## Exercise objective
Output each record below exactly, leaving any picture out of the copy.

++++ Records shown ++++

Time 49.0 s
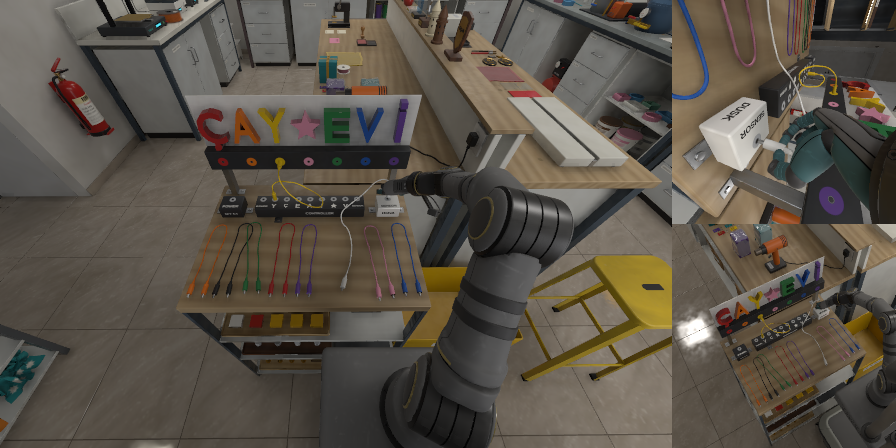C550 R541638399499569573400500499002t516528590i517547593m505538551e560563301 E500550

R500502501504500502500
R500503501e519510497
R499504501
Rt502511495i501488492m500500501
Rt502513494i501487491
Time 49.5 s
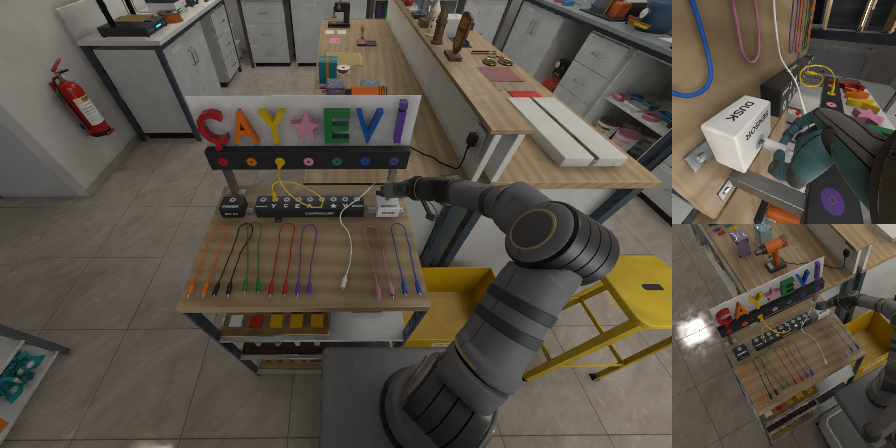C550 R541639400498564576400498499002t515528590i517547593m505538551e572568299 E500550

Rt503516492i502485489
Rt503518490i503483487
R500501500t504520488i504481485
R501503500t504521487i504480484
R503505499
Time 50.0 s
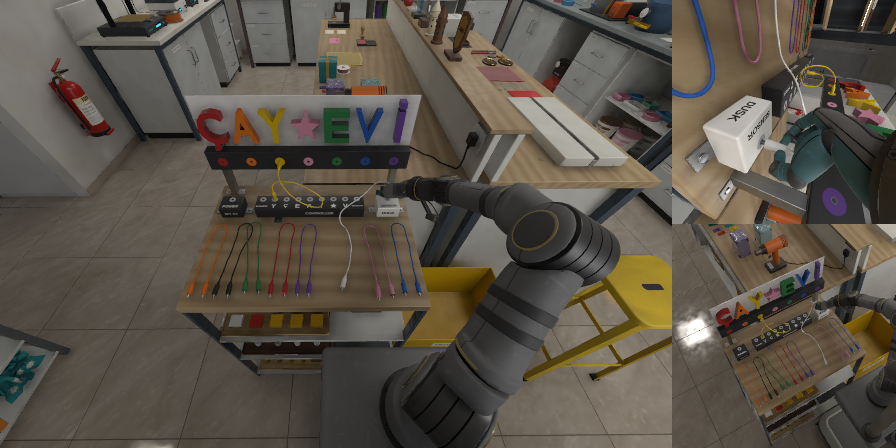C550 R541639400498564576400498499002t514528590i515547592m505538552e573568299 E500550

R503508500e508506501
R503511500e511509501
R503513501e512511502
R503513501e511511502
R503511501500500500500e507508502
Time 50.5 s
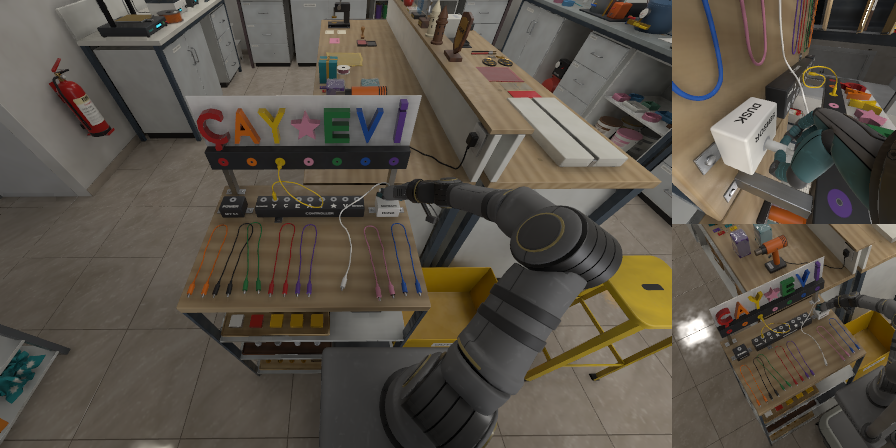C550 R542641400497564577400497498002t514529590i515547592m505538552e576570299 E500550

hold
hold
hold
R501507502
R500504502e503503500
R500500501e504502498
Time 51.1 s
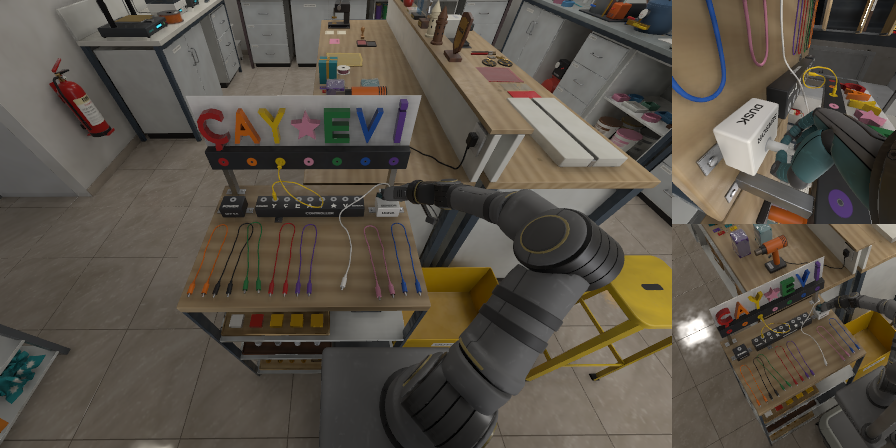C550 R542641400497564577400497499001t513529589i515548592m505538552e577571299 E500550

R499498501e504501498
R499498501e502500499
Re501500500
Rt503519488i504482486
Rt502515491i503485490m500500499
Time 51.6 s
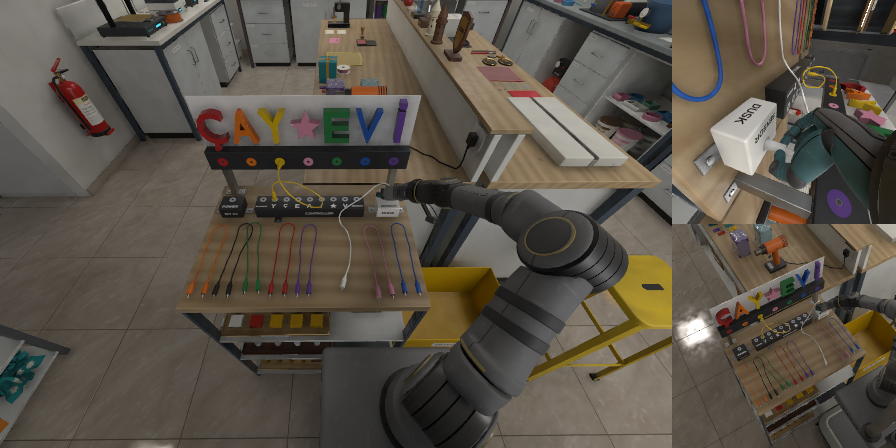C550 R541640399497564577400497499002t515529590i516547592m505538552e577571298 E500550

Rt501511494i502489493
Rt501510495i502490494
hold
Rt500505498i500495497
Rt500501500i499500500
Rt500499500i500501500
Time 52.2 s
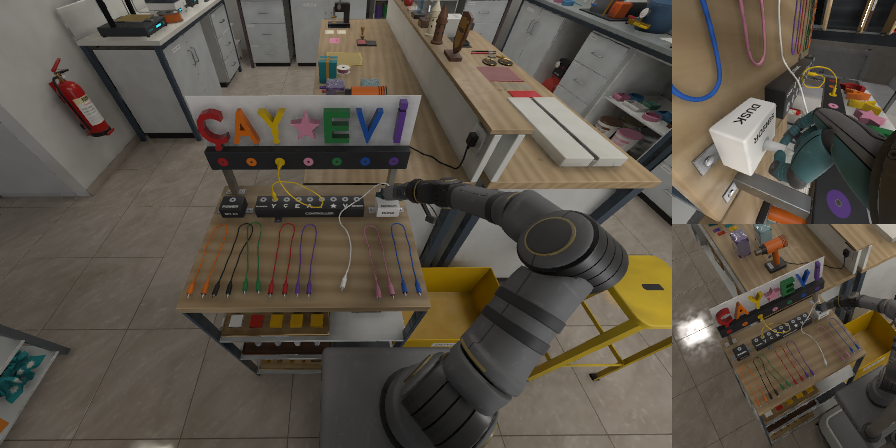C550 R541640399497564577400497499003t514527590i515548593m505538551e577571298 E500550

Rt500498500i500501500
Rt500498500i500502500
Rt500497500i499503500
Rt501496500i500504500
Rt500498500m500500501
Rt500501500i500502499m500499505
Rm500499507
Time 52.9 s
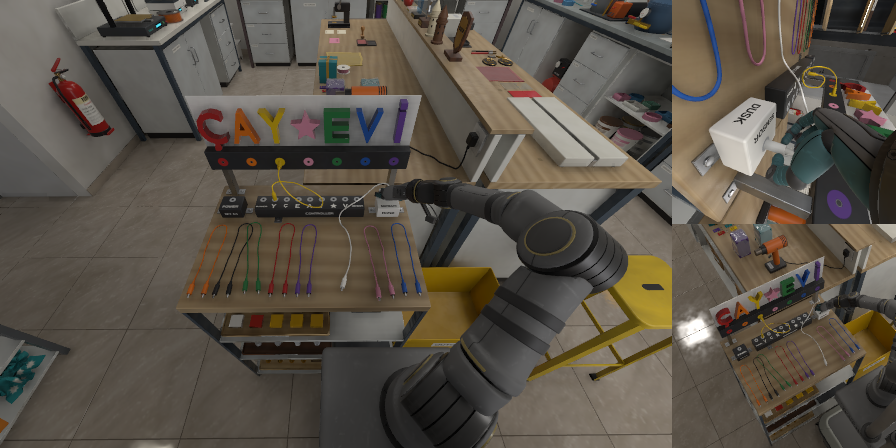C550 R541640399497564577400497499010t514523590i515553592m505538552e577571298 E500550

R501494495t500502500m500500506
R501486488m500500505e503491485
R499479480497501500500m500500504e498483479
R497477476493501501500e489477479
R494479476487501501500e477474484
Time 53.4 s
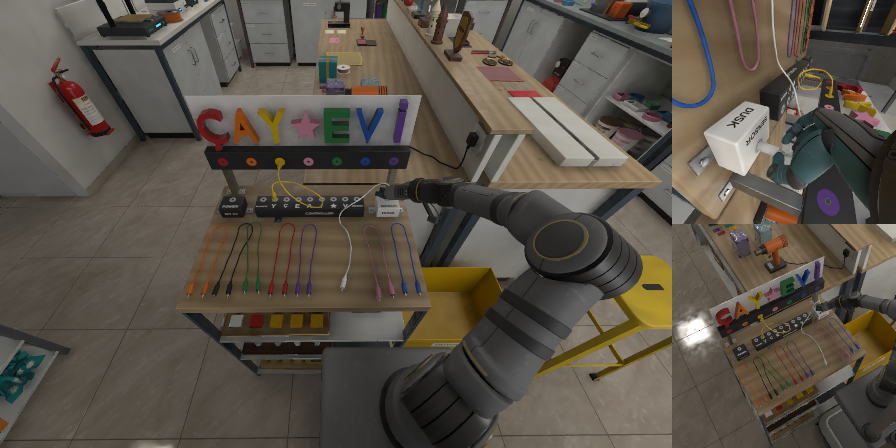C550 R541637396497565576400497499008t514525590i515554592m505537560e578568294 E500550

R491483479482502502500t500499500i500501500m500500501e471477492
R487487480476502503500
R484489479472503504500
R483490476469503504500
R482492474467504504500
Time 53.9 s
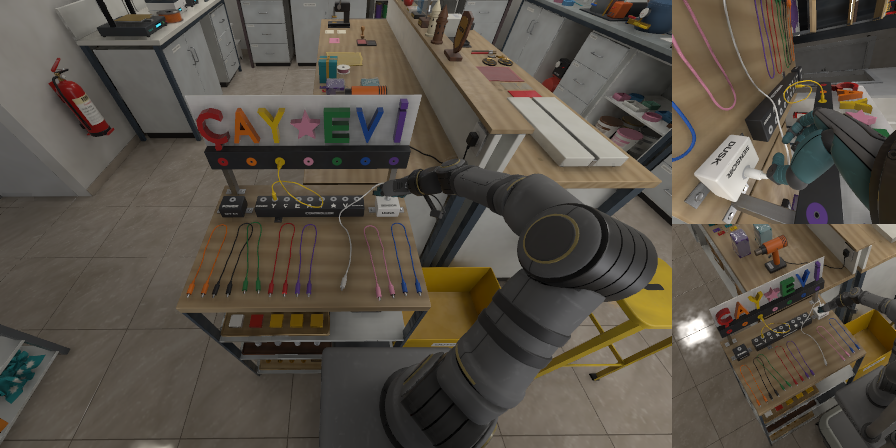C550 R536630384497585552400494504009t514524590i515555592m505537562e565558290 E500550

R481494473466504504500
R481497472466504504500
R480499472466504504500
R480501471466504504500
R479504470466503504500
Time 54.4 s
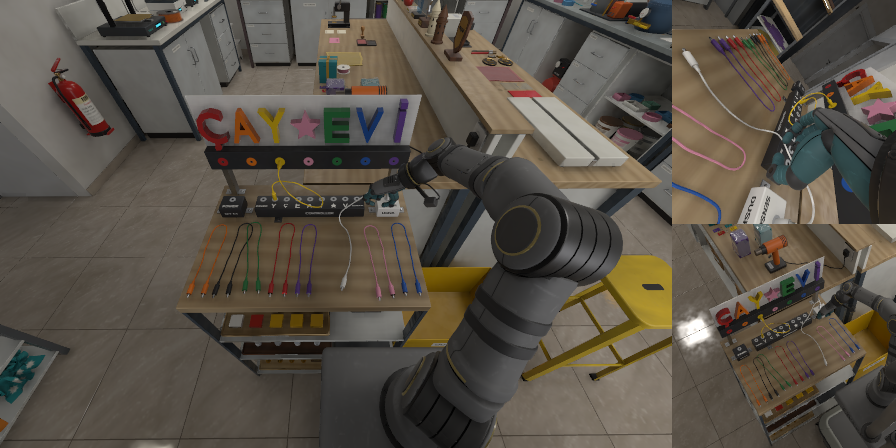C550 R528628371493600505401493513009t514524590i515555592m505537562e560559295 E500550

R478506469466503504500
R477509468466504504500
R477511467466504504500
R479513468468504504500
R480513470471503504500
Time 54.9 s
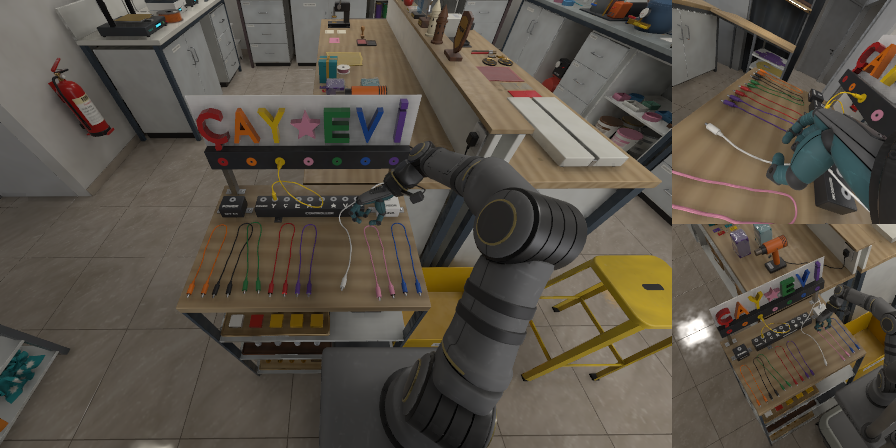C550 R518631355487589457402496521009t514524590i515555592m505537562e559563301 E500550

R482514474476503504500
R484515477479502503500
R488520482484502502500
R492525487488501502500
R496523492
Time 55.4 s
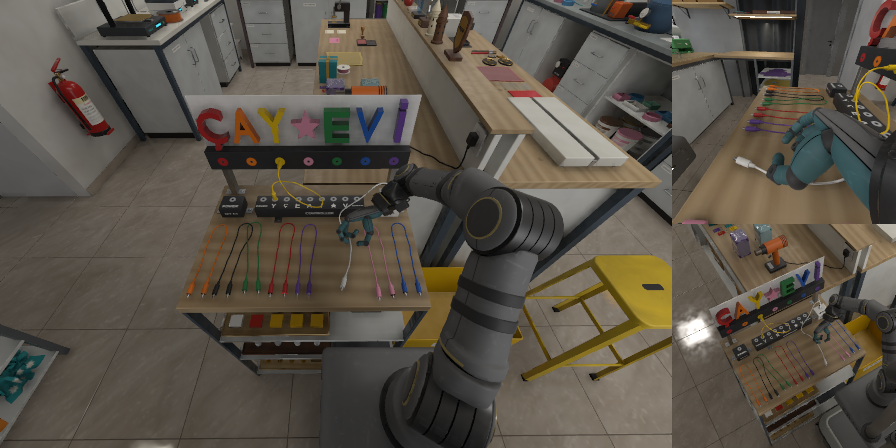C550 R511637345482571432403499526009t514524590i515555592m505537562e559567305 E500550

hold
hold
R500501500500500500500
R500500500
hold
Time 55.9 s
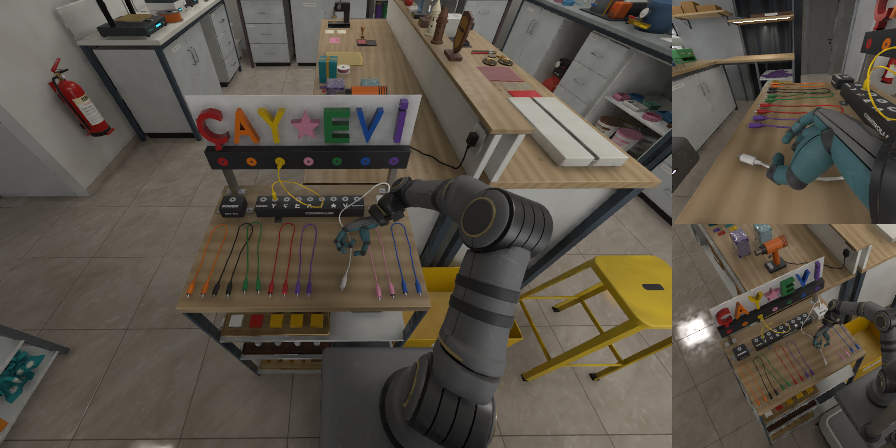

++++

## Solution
Time 49.0 s
C550 R541638399499569573400500499002t516528590i517547593m505538551e560563301 E500550

R500502501504500502500
R500503501e519510497
R499504501
Rt502511495i501488492m500500501
Rt502513494i501487491
Time 49.5 s
C550 R541639400498564576400498499002t515528590i517547593m505538551e572568299 E500550

Rt503516492i502485489
Rt503518490i503483487
R500501500t504520488i504481485
R501503500t504521487i504480484
R503505499
Time 50.0 s
C550 R541639400498564576400498499002t514528590i515547592m505538552e573568299 E500550

R503508500e508506501
R503511500e511509501
R503513501e512511502
R503513501e511511502
R503511501500500500500e507508502
Time 50.5 s
C550 R542641400497564577400497498002t514529590i515547592m505538552e576570299 E500550

hold
hold
hold
R501507502
R500504502e503503500
R500500501e504502498
Time 51.1 s
C550 R542641400497564577400497499001t513529589i515548592m505538552e577571299 E500550

R499498501e504501498
R499498501e502500499
Re501500500
Rt503519488i504482486
Rt502515491i503485490m500500499
Time 51.6 s
C550 R541640399497564577400497499002t515529590i516547592m505538552e577571298 E500550

Rt501511494i502489493
Rt501510495i502490494
hold
Rt500505498i500495497
Rt500501500i499500500
Rt500499500i500501500
Time 52.2 s
C550 R541640399497564577400497499003t514527590i515548593m505538551e577571298 E500550

Rt500498500i500501500
Rt500498500i500502500
Rt500497500i499503500
Rt501496500i500504500
Rt500498500m500500501
Rt500501500i500502499m500499505
Rm500499507
Time 52.9 s
C550 R541640399497564577400497499010t514523590i515553592m505538552e577571298 E500550

R501494495t500502500m500500506
R501486488m500500505e503491485
R499479480497501500500m500500504e498483479
R497477476493501501500e489477479
R494479476487501501500e477474484
Time 53.4 s
C550 R541637396497565576400497499008t514525590i515554592m505537560e578568294 E500550

R491483479482502502500t500499500i500501500m500500501e471477492
R487487480476502503500
R484489479472503504500
R483490476469503504500
R482492474467504504500
Time 53.9 s
C550 R536630384497585552400494504009t514524590i515555592m505537562e565558290 E500550

R481494473466504504500
R481497472466504504500
R480499472466504504500
R480501471466504504500
R479504470466503504500
Time 54.4 s
C550 R528628371493600505401493513009t514524590i515555592m505537562e560559295 E500550

R478506469466503504500
R477509468466504504500
R477511467466504504500
R479513468468504504500
R480513470471503504500
Time 54.9 s
C550 R518631355487589457402496521009t514524590i515555592m505537562e559563301 E500550

R482514474476503504500
R484515477479502503500
R488520482484502502500
R492525487488501502500
R496523492
Time 55.4 s
C550 R511637345482571432403499526009t514524590i515555592m505537562e559567305 E500550

hold
hold
R500501500500500500500
R500500500
hold
Time 55.9 s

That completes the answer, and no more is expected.